La crisi tra la Lega e l'impero scoppiò nel 1542: nella Dieta di Spira i principi protestanti chiesero all'imperatore il riconoscimento ufficiale della loro posizione e a esso condizionarono gli aiuti militari e finanziari necessari per la guerra contro i turchi: la crisi era ormai alle porte ma prima dell'inevitabile scontro, Carlo V nel 1544 fece pace con la Francia col Trattato di Crépy, che pose fine alla sua alleanza con la Lega.

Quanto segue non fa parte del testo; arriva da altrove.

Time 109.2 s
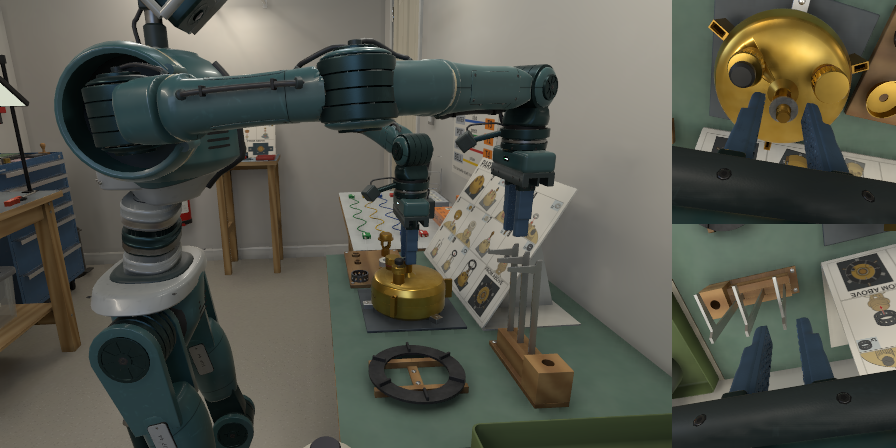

Carlo V e Papa Paolo III iniziarono a radunare un esercito nel 1546, mentre i membri della Lega litigavano tra di loro, incapaci di unirsi in difesa, come avevano originariamente previsto. Carlo sconfisse la Lega nella battaglia di Mühlberg, il 24 aprile 1547, catturando molti dei suoi capi. Negli anni successivi tuttavia le truppe imperiali non riuscirono ad ottenere successi analoghi; la posizione di Carlo V divenne particolarmente critica: sconfitto dalla Lega, egli entrò in guerra anche contro i turchi ed i francesi approfittarono della situazione per sottrargli Metz, Toul e Verdun.

Così, nel 1555, Carlo V fu costretto a firmare con i rivoltosi la pace religiosa di Augusta, che stablì il principio del cuius regio, eius religio. Seppur a costo di pesanti perdite, i comandanti della Lega di Smalcalda avevano raggiunto il loro obiettivo.